Weeknotes #013: DevOps Salad
What I did in the 49th week of 2020
Ok I admit it.
I do not really enjoy DevOps, or the Infrastructure building part of being a developer. Yes, it is an essential part of the job. Yes, your apps need somewhere to run. Yes, there is some joy in a well running machine. However I never get excited about wiring these bits up. It is always a means to a more exciting end.
A healthy, balanced developer diet is not always the most exciting, but I know I will be a better dev for regularly partaking.

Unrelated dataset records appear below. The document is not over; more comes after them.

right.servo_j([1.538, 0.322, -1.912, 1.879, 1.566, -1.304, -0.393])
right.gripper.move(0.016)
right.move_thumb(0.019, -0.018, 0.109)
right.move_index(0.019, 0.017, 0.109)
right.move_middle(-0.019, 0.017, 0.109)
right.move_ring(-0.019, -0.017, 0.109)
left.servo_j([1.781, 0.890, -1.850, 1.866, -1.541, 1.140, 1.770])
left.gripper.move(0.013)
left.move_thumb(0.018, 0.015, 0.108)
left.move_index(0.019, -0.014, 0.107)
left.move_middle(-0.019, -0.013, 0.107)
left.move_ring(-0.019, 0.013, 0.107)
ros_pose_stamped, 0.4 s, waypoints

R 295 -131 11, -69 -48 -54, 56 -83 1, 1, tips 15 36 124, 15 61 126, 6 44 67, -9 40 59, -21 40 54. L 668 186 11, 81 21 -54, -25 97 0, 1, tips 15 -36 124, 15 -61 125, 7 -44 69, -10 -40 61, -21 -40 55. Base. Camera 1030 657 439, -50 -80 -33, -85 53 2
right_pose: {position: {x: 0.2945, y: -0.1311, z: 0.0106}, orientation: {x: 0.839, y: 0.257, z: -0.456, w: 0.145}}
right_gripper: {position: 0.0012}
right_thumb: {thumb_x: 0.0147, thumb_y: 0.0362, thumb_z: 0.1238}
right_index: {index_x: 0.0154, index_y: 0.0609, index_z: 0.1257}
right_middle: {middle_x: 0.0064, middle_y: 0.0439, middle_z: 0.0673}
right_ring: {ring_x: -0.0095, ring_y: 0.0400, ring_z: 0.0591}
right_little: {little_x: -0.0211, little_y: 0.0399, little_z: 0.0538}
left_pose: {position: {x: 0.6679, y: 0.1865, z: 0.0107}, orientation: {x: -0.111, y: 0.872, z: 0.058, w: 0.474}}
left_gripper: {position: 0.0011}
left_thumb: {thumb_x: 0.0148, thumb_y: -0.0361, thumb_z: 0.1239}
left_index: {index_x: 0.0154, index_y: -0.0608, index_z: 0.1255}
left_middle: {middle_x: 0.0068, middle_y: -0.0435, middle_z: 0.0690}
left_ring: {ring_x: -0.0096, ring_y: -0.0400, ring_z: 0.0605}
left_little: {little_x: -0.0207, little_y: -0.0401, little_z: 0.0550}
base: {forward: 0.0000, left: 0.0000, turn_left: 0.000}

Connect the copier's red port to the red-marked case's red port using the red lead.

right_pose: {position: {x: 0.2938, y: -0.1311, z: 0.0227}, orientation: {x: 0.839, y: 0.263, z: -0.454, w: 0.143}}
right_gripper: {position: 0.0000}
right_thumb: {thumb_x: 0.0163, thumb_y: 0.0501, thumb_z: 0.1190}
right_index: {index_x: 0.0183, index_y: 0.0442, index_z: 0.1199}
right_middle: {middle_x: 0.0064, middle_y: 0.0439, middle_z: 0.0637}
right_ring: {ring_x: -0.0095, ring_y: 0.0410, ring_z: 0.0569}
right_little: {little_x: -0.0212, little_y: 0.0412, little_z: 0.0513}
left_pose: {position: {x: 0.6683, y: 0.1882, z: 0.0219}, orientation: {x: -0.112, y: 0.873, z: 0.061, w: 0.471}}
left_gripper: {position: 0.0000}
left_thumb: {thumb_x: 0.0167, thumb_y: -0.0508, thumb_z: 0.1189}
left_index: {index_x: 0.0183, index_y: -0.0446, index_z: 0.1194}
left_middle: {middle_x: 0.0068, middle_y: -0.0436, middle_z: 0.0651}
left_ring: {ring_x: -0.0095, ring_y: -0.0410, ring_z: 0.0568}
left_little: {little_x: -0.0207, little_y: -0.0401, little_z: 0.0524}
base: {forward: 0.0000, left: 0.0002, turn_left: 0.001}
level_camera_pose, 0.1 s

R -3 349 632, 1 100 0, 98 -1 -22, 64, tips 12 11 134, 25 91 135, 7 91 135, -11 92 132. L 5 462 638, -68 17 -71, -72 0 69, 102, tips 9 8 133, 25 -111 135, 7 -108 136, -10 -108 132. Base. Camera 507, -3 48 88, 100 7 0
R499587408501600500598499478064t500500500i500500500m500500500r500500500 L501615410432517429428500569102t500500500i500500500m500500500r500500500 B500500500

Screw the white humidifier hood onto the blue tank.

This week ended up looking like a DevOps salad. A tumble of little infrastructure jobs, tweaks and learning about our servers. I refreshed myself on our deployment pipelines with concourse, learned how the UK’s Platform as a Service scales on AWS, and helped improve our monitoring. For all my complaining, it was actually quite nice, the variety helps!
Pretty good timing too, I went on call again this week. Occasionally you need to move quickly to fix something, this balanced diet of server and monitoring knowledge surely helps.
Oof, even with easing back into tiered restrictions (a mere “tier 2” in my patch), I am missing a bit more difference. I have let things become slightly repetitive and a little same-y. I think usually holidays, visits to friends and other adventures would have broken things up a bit.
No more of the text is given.